Studies have found that using antibiotics leads to a rapid loss of the diversity of gut flora. This diversity does not recover on its own. You have to get proactive about consuming more probiotics to restore the microbiome.
Use antibiotics as a last resort. Just be mindful that you’ll need to introduce more healthy bacteria afterward. If you follow the other steps in this post, you won’t have to use them so often because you’ll strengthen your immune system overall.
4. Probiotic Supplements
In addition to changing your diet and lifestyle, you can also take probiotic supplements to heal your gut.
These supplements contain living bacteria – the “good” kind that’s beneficial to your health. These pills contain similar bacteria to what you’d find in probiotic foods. The differences lie in the dosage and the convenience.
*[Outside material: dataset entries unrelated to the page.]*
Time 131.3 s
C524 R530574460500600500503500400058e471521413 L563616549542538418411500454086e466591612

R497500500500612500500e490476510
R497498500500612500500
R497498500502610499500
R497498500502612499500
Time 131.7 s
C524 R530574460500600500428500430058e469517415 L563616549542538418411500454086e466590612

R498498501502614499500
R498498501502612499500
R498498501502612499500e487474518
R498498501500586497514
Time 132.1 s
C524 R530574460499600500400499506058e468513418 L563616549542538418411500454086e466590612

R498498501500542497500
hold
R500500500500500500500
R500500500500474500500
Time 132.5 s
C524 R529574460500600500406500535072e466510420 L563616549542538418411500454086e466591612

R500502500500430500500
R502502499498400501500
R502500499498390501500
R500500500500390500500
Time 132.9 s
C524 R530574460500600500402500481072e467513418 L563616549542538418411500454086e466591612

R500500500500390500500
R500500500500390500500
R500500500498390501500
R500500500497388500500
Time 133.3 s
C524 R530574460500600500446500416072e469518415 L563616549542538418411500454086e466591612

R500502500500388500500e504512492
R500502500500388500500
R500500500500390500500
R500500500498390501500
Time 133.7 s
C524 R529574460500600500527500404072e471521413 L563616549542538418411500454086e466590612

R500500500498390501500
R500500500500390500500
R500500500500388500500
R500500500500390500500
Studies have found that probiotics strengthen the immune system and fight off infectious agents while providing key nutrients themselves.
Unless you eat a lot of foods high in healthy bacteria daily, these are definitely worth considering. For many of us, it’s more convenient to pop a pill than to lie awake at night, regretting that you didn’t have enough sauerkraut that day.
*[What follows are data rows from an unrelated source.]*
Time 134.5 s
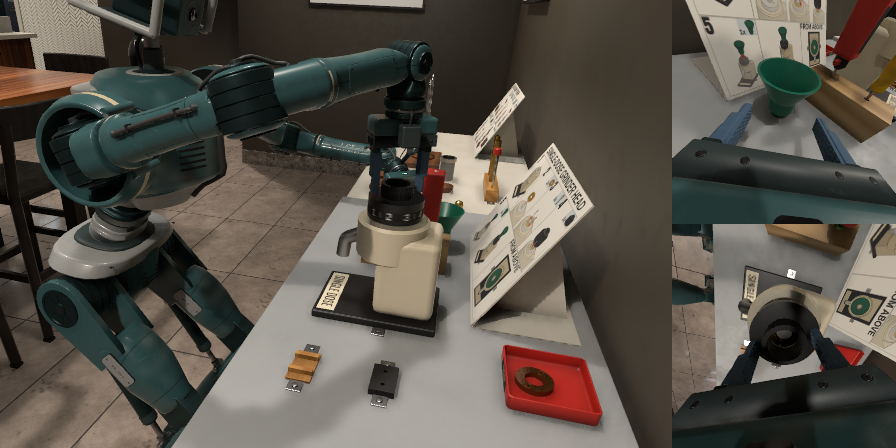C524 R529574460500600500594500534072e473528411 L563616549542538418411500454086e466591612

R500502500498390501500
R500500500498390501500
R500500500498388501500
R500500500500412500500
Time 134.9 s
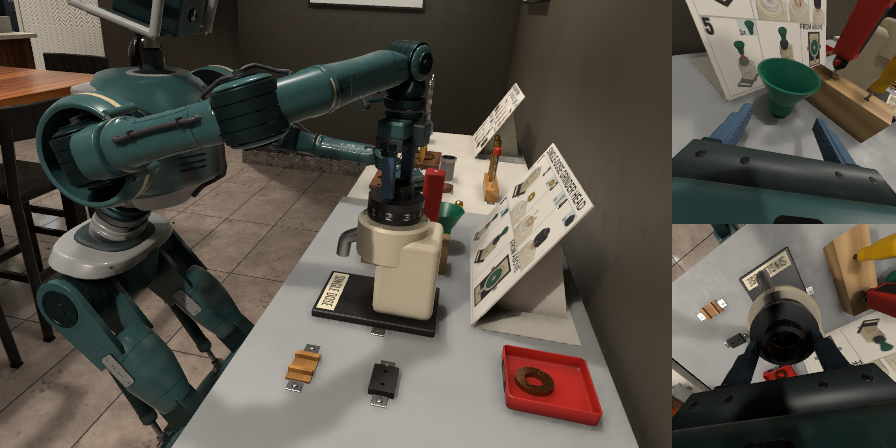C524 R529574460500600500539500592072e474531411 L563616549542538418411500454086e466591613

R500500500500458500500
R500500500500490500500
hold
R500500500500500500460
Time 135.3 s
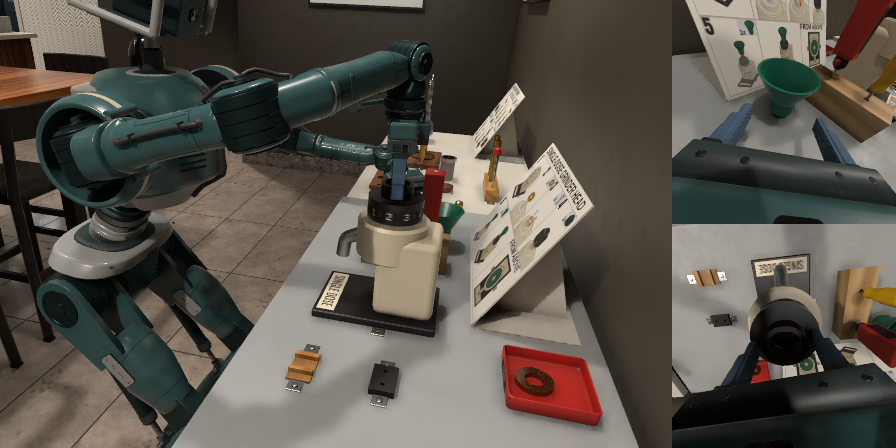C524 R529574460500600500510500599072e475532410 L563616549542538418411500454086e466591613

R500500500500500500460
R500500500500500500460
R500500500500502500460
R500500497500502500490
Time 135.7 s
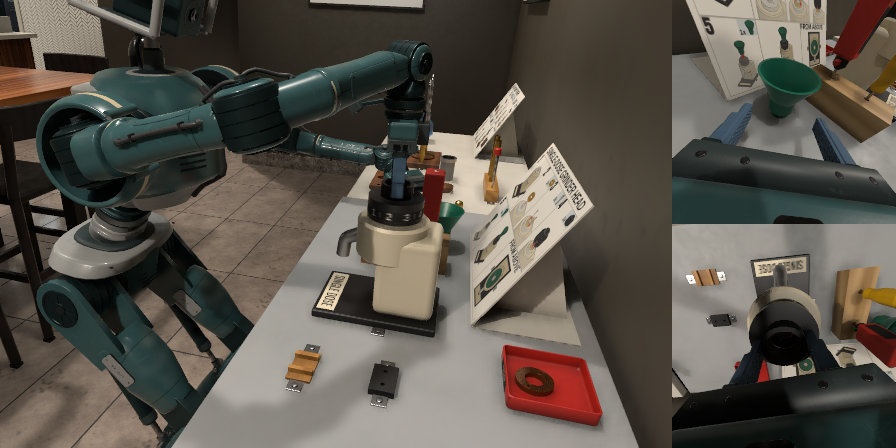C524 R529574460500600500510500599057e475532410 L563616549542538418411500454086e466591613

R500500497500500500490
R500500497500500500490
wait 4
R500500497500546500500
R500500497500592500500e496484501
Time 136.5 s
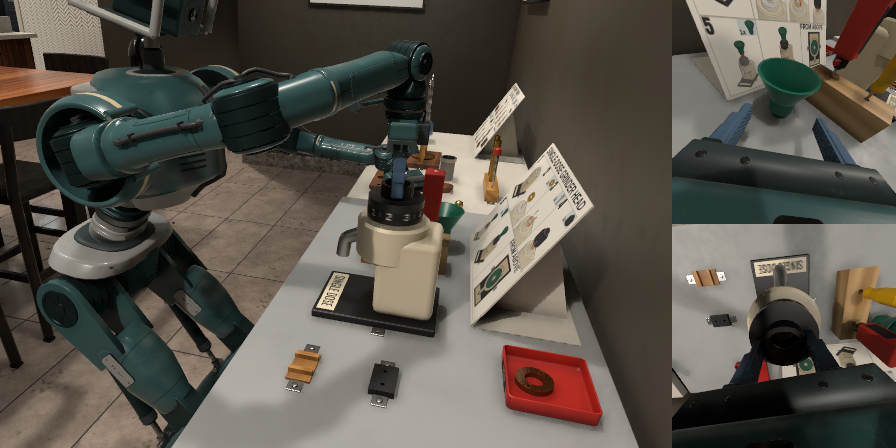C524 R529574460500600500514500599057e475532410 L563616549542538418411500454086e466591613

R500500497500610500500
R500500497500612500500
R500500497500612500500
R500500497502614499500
Plenty of options are available either at your local vitamin shop or online. Look for a high bacteria count (at least 5 billion) and brands that have relied on science and research to find the best choice.
5. Camel Milk
Finally, you can heal your gut by drinking camel milk.
Yes, you read that read!
Camel milk is a great alternative to cow milk. It’s non-dairy and doesn’t contain casein protein, which makes it much easier to drink without digestive problems or inflammation.
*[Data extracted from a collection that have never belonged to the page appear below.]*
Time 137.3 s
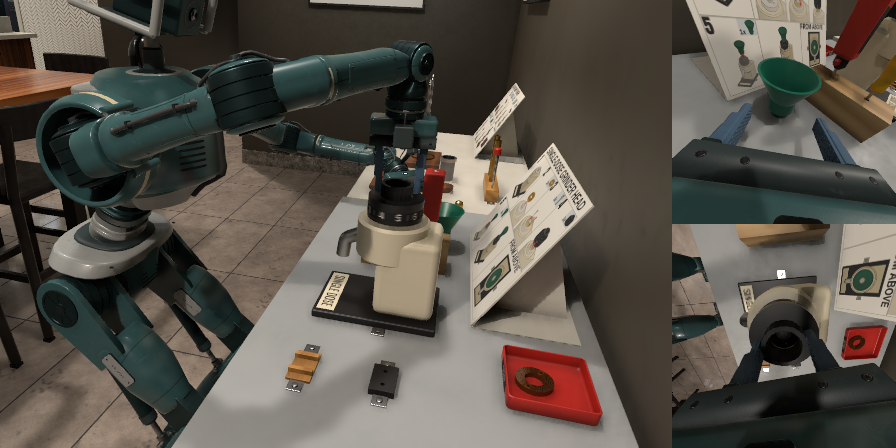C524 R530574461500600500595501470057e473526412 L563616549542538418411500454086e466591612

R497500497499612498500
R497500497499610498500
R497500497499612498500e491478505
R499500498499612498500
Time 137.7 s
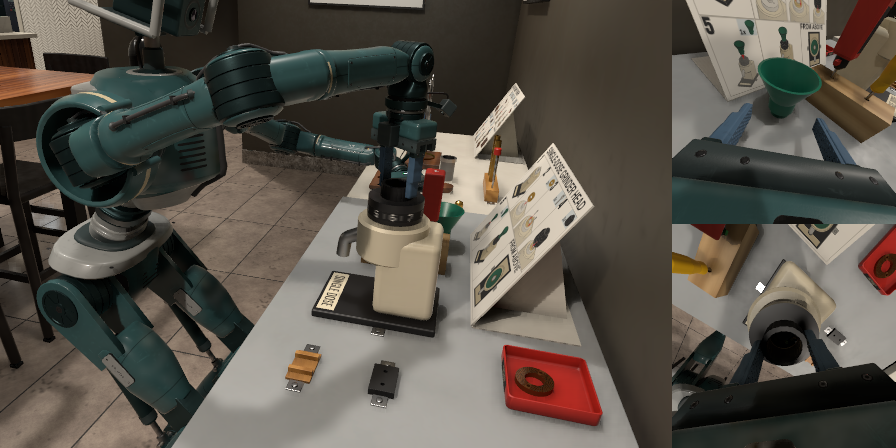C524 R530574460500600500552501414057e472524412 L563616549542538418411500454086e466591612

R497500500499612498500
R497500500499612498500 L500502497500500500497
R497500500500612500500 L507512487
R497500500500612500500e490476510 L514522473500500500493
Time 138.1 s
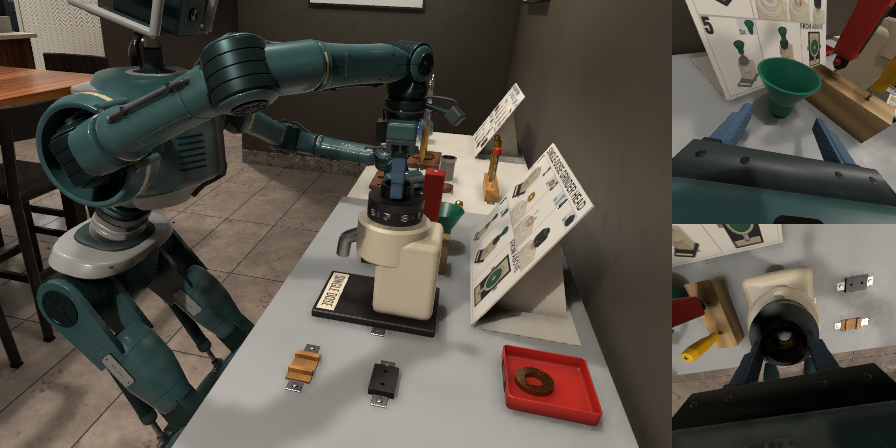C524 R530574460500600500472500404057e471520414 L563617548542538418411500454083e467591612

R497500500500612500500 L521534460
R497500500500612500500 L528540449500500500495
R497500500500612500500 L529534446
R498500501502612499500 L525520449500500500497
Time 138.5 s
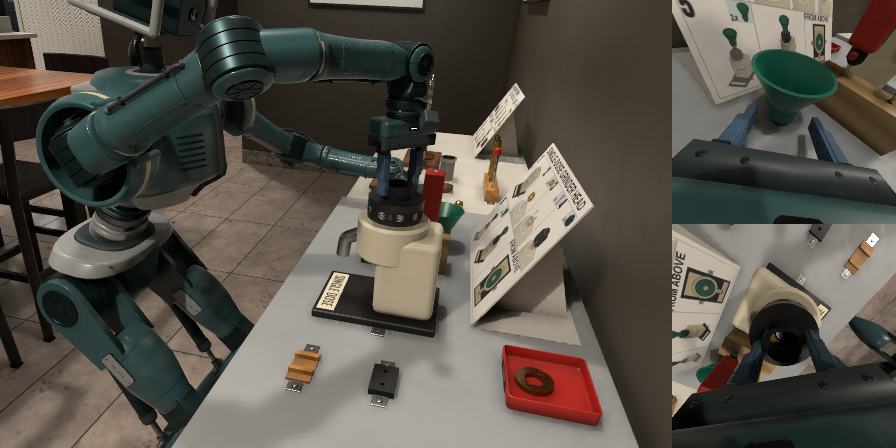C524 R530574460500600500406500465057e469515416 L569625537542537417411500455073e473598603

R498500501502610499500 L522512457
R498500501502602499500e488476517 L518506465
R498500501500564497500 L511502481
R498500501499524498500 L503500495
Camel milk also contains more nutrients per serving than cow milk. This is especially important for people with leaky gut syndrome because the body struggles to absorb nutrients (malabsorption) when the gut lining becomes too permeable. So it’s key to get as many nutrients as possible during the healing process.
While dairy products often trigger an immune system response (inflaming the body), drinking camel milk has the opposite effect. Because both leaky gut and unhealthy gut microbiome cause inflammation, and because chronic inflammation has been linked to numerous modern diseases, it’s imperative to do whatever we can to fight it.
How to Heal Your Gut
Your gut health is more important than you think. This incredibly diverse, complex ecosystem of bacteria has wide-ranging effects on your health.
A quality diet rich in vegetables, protein, and healthy fats keeps your gut barrier solid and lays the foundation for beneficial bacteria to thrive. Using supplements strategically and tweaking your lifestyle will take your gut health to the next level.
Additionally, treating your gut well may have impact on healing autism and other diseases that affect many people.